Let me get real with you: I've shared that Vincent is a difficult child. He's clingy and not a naturally curious guy. That's OK, right, when you have a cuddler and a toddler who you don't have a chase around at birthday parties? He just sits next to you drinking his sippy cup, patting your leg every now and then. You handle the emotions surrounding his physical delays, and by handle you freak out. But in the end, with some therapy, you see progress. You think to yourself, "OK. We're doing good." Just in time to enter a new dreaded task: the autism screening. You wonder what exactly that entails and enlist the help of your frienemy (see earlier point), and your heart falls—because there's a lot you don't know about being a first time mommy. You learn behaviors that you thought were endearing could actually be behaviors of an autistic child. And a weight check for your child becomes a longer appointment where the pediatrician takes the time to "play" with Vincent, but he's actually checking for something more. You hear your first official "Don't be concerned if we start talking about autism." And then the sinker: You learn that your sister has been thinking for months that he's showed signs.

There's been tears. There's been anger on top of residual anger left over from the motor development delays. There's been frustration because you want your child to lead a normal life and you want to lead a normal parental life. You don't want to have to seek the inner special circle for parents with special needs kids. You don't want to have to contemplate any more of the "nonnormal" shit.

And then you get over it. For the most part. Because you have a beautiful child who is here. Who does smile and laugh. Who may or may not be autistic. Who melts your heart and you can't wait to spend time with everyday.

You see this:



And you know you've got it good! No matter what the future holds.

Monday, July 9, 2012

My inner gardener

Seems like I'm always daydreaming about something. Lately it's been gardening. Really it's the wrong season to get started on a garden, so I'm sticking to daydreaming. Mostly. I did managed to finally plant the few stalks of Russian Sage my neighbor had given me and that I was barely keeping alive in a container on the porch. I love Russian Sage, so I'm hoping it thrives. It should since now it has a happy Earthly home instead of being stuck in a container with not much soil and/or water to prosper. And I might get around to digging up the zinnia babies that sprang up in the front bed despite my ripping them out. And because it's scorching hot, daydreaming and planning my future beds.

What's making planning difficult is that most of my utility lines are buried where I want to plant—along the side of the house.

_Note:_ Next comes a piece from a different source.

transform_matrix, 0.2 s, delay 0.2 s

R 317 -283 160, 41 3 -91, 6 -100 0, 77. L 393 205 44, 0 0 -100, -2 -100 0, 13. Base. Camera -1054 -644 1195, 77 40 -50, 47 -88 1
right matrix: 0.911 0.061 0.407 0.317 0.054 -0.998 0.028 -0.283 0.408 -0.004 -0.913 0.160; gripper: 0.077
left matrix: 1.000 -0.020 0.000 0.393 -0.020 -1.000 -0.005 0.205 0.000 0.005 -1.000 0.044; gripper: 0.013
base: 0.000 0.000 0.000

I'm still not quite certain what I'll do, and the look I'm after: A sweeping line of lavender. And I hope once we put up a fence next year, that I can add another line of lavender or Russian Sage.

Imagine:



I plan to kill off the grass on one side of the house because it can't seem to stay alive during any season let alone the second coming of the dust bowl. Well, except the crabgrass. The crabgrass can survive a zombie attack and an apocalypse. Once the grass is killed off I'd like to put down stepping stones. Again, I'm not exactly sure how I'll be able to do this since our utility lines are right there.

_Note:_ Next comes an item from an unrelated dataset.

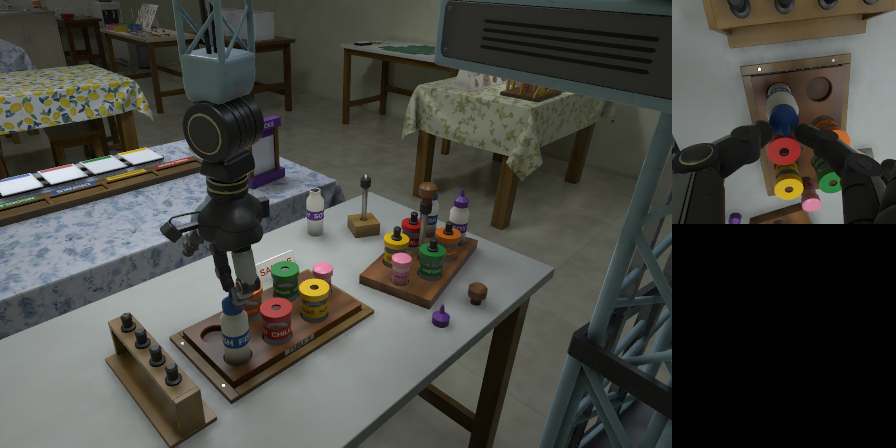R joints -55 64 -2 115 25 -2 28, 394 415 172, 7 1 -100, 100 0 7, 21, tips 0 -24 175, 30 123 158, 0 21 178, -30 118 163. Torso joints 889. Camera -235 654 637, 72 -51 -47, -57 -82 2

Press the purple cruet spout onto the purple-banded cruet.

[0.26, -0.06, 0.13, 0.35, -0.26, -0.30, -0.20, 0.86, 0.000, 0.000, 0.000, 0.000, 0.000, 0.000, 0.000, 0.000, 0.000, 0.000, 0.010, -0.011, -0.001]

And while all that's going on in my head, we're also putting in a 10'x20' paver patio. Because we're gluttons for punishment, we started the hardest part of the project—prying up our sod and the clay we found beneath (surprise!), in record-setting heat. Needless to say we haven't gotten far because once the shade disappears at noon, so does are resolve and we head inside for hot showers and clean clothes. Maybe we'll be done by the end of July. Maybe. We joke that it'll be a story to tell everyone: We put this patio in on days it reached 104 degrees and higher outside!

Until then, I keep daydreaming—in the refreshing coolness of my AC—where I'm going to put in my veggie garden and how the water feature will sound when I lounge on my patio. It's really beautiful—in my head. Oh, and on Pinterest.